Dengan mata berkaca-kaca, Jefrey mengangguk.
Adisti senang akhirnya Jefrey sadarkan diri. Sebenarnya Jefrey tidak mengalami luka fisik apapun di tubuhnya. Tapi menurut pemeriksaan dokter, Jefrey memiliki kondisi fisik yang kurang baik. Dokter bisa mengidentifikasi kalau Jefrey memiliki kelainan di dalam tubuhnya. Entah penyakit apa itu, dokter belum bisa memberikan kesimpulan sebelum melakukan pemeriksaan secara menyeluruh.
Namun berhubung Adisti bukanlah wali sah dari Jefrey jadi dokter tidak bisa melakukan pemeriksaan menyeluruh. Mungkin setelah orang tua atau wali sah Jefrey datang dan memberikan persetujuan, barulah mereka bisa melakukan pemeriksaan secara menyeluruh.
"Kalau begitu, bisa kamu beritahu, siapa mommy mu? Oh iya, perkenalkan, nama aunty Adisti. Nama kamu siapa?"
"Jefrey," jawab Jefrey singkat.
"Oh, Jefrey. Boleh aunty tahu, dimana mommy?"
Jefrey menggeleng, "mommy pergi dengan aunty Lynda."
"Jefrey tahu kemana?"
Jefrey menggeleng.
"Jefrey tahu nomor telepon mommy? Biar aunty bisa telepon untuk jemput Jefrey?"
"No, Jef tidak mau sama mommy," ujarnya dengan tatapan sendu membuat dahi Adisti berkerut.
"Kenapa? Nanti mommy Jefrey cari Jefrey. Mommy pasti khawatir kalau tahu Jefrey menghilang seperti ini."
Jefrey menggeleng, "mommy tidak mungkin cari Jefrey."
Dahi Adisti kian berkerut mendengar penuturan itu, "memangnya kenapa bisa begitu?"
"Mommy tidak sayang Jefrey."
Adisti terperangah. Mana mungkin ada seorang ibu yang tidak menyayangi anaknya, pikirnya.
__ADS_1
"Jefrey pasti salah. Mana mungkin mommy tidak sayang Jefrey."
"Tapi mommy sendiri yang bilang. Mommy hanya terpaksa menikah dengan daddy atas permintaan grandpa. Grandpa butuh pewaris jadi meminta mommy nikah sama daddy. Kalau mommy nolak, maka grandpa tidak mau kasi mommy uang lagi," ujarnya sendu.
Mata Adisti terbelalak. Bagaimana mungkin ada seorang ibu yang seperti itu, pikirnya.

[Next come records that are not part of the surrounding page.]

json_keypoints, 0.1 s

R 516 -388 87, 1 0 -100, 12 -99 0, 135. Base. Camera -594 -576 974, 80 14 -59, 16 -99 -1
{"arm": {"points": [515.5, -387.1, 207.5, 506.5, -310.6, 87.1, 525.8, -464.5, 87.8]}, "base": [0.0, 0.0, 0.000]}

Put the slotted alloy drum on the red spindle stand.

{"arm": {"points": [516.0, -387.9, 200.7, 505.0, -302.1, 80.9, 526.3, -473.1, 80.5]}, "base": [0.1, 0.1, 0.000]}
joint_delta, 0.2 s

Namun apa yang Jefrey katakan itu benar. Bahkan ia pun terpaksa menyebarkan rumor kalau ia menyukai Jevian. Semua itu atas permintaan sang ayah. Tobey memang mengancam Eve agar mau menikah dengan Jevian. Menurut Tobey, Jevian adalah laki-laki yang baik. Ia berharap Jevian bisa mengubah Eve menjadi lebih baik lagi dan memperbaiki sikap buruknya.

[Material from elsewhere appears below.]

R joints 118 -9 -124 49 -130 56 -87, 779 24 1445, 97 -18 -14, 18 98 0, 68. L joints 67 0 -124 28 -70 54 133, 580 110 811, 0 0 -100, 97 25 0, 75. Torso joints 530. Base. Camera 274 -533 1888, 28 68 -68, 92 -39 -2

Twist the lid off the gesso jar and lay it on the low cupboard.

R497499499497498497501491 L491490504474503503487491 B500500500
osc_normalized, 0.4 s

Tobey sangat menyayangi Eve, namun kasih sayangnya yang berlebihan ternyata membuat Eve salah jalan. Tobey berharap, dengan menikahkan Eve dengan Jevian dapat mengembalikan Eve ke kodratnya.
Jefrey sendiri tahu kalau ibunya tidak mencintai ayahnya berkat obrolan Eve dan Lynda. Meskipun baru berusia 3 tahun, tapi sedikit banyak Jefrey paham apa yang Eve bicarakan dengan Lynda. Karena itu, ia bisa mengatakan kalau Eve terpaksa menikah dengan Jevian karena permintaan kakeknya. Apalagi saat marah, Eve kerap mengulangi kalimat yang sama.
'Jika bukan karena daddy yang memaksaku, aku takkan pernah mau menikah apalagi melahirkan mu ke dunia ini.'
Kalimat itu terus terngiang-ngiang di benak Jefrey. Namun ia tidak pernah mengatakannya pada sang ayah. Jefrey memilih diam dan memendam semuanya.
"Kalau daddy Jefrey? Jefrey tahu nomor teleponnya atau alamat rumah atau kantor tempat daddy bekerja?" Adisti tak ingin melanjutkan pembicaraan mengenai ibu Jefrey. Ia takut hal itu justru membuat Jefrey makin tertekan dan sedih.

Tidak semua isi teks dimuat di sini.